The Diplomat, July 31, 2012
More than a year ago I, along with several colleagues, published a paper entitled “When Fast Growing Economies Slow Down.” In it we predicted that a significant slowdown in Chinese growth was coming. While it was not possible to be precise about the timing, we warned that the number of years for which China’s GDP would continue to grow at high single-digit rates could likely be counted on the fingers of one hand.
We got considerable pushback from critics in China and elsewhere. We had underestimated China’s enormous growth potential, these commentators warned. We failed to appreciate that the country’s growth model was unique and that it was not possible to extrapolate China’s future from the experience of other fast-growing economies.
Well, the slowdown is here.
Chinese growth in the second quarter slowed to 7.6 percent, down significantly from the double-digit norms of the past. Indeed the official figures may understate the magnitude of the change. The growth of electricity consumption has been falling even faster; at its most recent reading it has fallen to virtually zero. Unless the Chinese steel and aluminum industries have discovered how to make do without electricity, it would appear that their growth has virtually ground to a halt. That producer prices are falling is more evidence of weak demand.
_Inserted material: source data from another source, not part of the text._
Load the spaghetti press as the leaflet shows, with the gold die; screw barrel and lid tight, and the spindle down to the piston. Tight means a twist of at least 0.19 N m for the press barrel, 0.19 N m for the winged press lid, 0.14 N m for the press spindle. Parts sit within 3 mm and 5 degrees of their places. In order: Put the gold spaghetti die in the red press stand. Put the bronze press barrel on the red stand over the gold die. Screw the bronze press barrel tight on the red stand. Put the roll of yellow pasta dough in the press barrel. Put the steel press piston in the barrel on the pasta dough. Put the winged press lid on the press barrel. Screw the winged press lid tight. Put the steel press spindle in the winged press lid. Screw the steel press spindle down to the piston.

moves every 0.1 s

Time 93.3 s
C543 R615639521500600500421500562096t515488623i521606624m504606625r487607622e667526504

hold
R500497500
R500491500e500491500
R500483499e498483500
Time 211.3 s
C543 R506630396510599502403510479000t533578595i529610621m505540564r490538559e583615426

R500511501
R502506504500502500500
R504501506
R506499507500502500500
The question is how much of this deceleration is structural, reflecting the fact that no economy can grow by ten percent per annum forever, and how much is cyclical, reflecting the weakness of the global economy. Clearly part of what we are seeing is structural. The Chinese population is aging. Labor force growth is slowing. Workers, especially in the urban centers, are demanding higher wages, which are being granted to ensure social stability and in response to pressure from foreign companies concerned with matters of image, all of which raises production costs. Other lower-cost national producers, in East Asia and elsewhere, are nipping at China’s heels. At the same time, part of the deceleration is cyclical. The tepid recovery in the United States and crisis in Europe augur poorly for Chinese exports, which were up by only 9 percent in the first half of 2012. When – it is tempting to say “if” – Europe and the U.S. begin to do better, exports and the growth of the Chinese economy should pick up again.